Amanhã vou perguntar se ele não gostaria de me mostrar o Rio de Janeiro no
final de semana. Quanto ao resto, bem... ando com
muita enxaqueca. Acho que vou quebrar meu regime hoje. Estou fazendo uma
sopa de legumes. Espero que não me engorde demais.
Sexta-Feira:
Amiga! Estou arruinada! Ontem à noite não resisti e me empanturrei.
Coloquei bastante batata-doce na sopa, além de couve, repolho e beterraba.
Menina, saí de casa que parecia um caminhão de lixo. Como eu
peidava! (nossa! Você não imagina a minha vergonha de contar isto, mas se
eu não desabafar, vou me jogar pela janela!). No metrô, durante o trajeto
para o trabalho, bastava um solavanco para eu soltar um futum que nem eu
mesma suportava. Teve um momento em que alguém dentro do trem gritou: "Aí!
Peidar até pode, mas jogar merda em pó dentro do vagão é muita sacanagem!"
Uma senhora gorda foi responsabilizada. Todo mundo olhava para ela,
tadinha. Ela ficou vermelha, ficou amarela, e eu aproveitava cada mudança
de cor para soltar outro. O meu maior medo era prender e sair um
barulhento. Eu estava morta de vergonha. Desci na estação e parei atrás de
uma moça com um bebê no colo, enquanto aguardava minha vez de sair pela
roleta. Aproveitei e soltei mais um. O senhor que estava na frente da
mulher com o bebê virou-se para ela e disse: "Dona! É melhor a senhora
jogar esse bebê fora porque ele está estragado!". Na entrada do prédio onde
trabalho tem uma senhora que vende bolinhos, café, queijo, essas coisas de
camelô. Pois eu ia passando e um freguês começou a cheirar um pastel, usto
na hora em que o futum se espalhou.. O sujeito jogou o pastel no lixo e
reclamou: "Pó, dona Maria! Esse pastel tá bichado!" Entrei no prédio
resolvida a subir os dezesseis andares pela escada. Meu azar foi que o
Marcelo ficou segurando a porta, esperando que eu entrasse. Como não me
decidia, ele me puxou pelo braço e apertou o botão do meu andar. Já no
terceiro andar ficamos sozinhos. Cheguei a me sentir aliviada, pois assim a
viagem erminaria mais rápido. Pensei rápido demais. O elevador deu um
solavanco e as luzes se apagaram. Quase instantaneamente a iluminação de
emergência acendeu. Marcelo sorriu (ai, aquele sorriso...) e disse que era
a bruxa da sexta-feira. Era assim mesmo, logo a luz voltaria, não
precisava se preocupar. Mal sabia ele que eu estava mesmo preocupada.
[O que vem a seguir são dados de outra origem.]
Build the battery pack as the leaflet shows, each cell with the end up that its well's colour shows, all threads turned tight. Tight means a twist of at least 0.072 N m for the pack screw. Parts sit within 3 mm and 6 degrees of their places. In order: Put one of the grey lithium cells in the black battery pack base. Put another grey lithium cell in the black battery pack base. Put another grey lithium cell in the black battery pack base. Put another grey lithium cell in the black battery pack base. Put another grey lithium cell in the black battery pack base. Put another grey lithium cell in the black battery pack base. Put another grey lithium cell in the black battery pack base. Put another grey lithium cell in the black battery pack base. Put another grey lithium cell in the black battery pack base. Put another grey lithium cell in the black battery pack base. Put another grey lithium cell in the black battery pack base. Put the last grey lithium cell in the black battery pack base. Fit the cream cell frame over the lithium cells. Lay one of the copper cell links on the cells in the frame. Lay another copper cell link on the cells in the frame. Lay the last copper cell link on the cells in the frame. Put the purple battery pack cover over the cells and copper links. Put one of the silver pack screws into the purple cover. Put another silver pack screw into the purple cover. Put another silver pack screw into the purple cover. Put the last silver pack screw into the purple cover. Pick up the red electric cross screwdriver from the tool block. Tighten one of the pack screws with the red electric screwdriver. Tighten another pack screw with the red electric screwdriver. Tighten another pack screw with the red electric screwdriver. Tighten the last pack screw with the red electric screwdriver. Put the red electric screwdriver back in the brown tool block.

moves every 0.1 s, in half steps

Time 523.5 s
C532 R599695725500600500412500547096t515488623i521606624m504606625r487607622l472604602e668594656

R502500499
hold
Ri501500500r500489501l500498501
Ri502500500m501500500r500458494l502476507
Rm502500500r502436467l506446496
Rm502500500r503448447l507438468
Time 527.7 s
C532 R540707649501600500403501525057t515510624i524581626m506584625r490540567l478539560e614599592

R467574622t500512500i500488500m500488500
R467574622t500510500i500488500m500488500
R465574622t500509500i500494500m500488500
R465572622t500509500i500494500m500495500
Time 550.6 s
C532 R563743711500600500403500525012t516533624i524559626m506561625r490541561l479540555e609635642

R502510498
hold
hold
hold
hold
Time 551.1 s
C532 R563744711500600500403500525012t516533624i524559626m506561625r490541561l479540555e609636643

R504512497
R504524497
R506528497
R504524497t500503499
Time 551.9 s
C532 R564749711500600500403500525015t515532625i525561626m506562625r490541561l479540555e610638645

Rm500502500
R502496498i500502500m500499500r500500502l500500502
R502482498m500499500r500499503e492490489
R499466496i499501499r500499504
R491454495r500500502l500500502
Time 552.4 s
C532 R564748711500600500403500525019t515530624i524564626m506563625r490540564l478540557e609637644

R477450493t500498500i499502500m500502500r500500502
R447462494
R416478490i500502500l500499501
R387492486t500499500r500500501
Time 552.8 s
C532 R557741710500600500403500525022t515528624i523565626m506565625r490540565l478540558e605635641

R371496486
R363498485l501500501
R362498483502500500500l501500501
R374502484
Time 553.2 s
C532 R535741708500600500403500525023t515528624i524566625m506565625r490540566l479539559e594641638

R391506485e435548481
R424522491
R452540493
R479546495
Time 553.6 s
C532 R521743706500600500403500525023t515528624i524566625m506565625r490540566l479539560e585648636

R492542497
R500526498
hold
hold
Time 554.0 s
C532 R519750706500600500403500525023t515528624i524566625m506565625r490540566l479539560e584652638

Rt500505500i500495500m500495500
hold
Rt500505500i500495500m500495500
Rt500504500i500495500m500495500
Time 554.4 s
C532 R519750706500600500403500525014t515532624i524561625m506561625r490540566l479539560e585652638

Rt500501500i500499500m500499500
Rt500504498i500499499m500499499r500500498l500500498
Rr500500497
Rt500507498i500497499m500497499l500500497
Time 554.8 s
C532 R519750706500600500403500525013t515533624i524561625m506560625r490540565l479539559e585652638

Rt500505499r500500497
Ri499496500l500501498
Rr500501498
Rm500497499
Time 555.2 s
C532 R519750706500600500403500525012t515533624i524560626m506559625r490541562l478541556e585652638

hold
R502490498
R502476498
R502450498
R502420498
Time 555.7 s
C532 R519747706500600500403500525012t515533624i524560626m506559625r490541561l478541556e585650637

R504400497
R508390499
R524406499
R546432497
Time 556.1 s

Amiga, juro que tentei prender. Mas antes que saísse com estrondo, deixei
escapar. Abaixei e fiquei respirando rápido, tentando aspirar o máximo
possível, como se estivesse me sentindo mal, com falta de ar. Já se
imaginou numa situação dessas? Peidar e ficar tentando aspirar o peido para
que o homem mais lindo do mundo não perceba que você peidou? Ele ficou
muito preocupado comigo e, se percebeu o mau cheiro, não o demonstrou..
Quando achei que a catinga havia passado, voltei a respirar normal. Disse
para ele que eu era claustrófoba. Mal ele me ajudou a levantar, eu não
consegui prender o segundo, que saiu ainda pior que o anterior. O coitado
dessa vez ficou meio azulado, mas ainda não disse nada. Abaixei novamente e
fiquei respirando rápido de novo, como uma mulher em estado de parto. Dessa
vez Marcelo ficou afastado, no canto mais distante de mim no elevador. Na
ânsia de disfarçar, fiquei olhando para a sola dos meus sapatos, como se
estivesse buscando a origem daquele fedor horroroso. Ele ficou lá, no
canto, impávido. Nem bem o cheiro se esvaiu e veio outro. Ele se
desesperou e começou a apertar a campainha de emergência. Coitado! Ele
esmurrou a porta, gritou, esperneou, e eu lá, na respiração cachorrinho.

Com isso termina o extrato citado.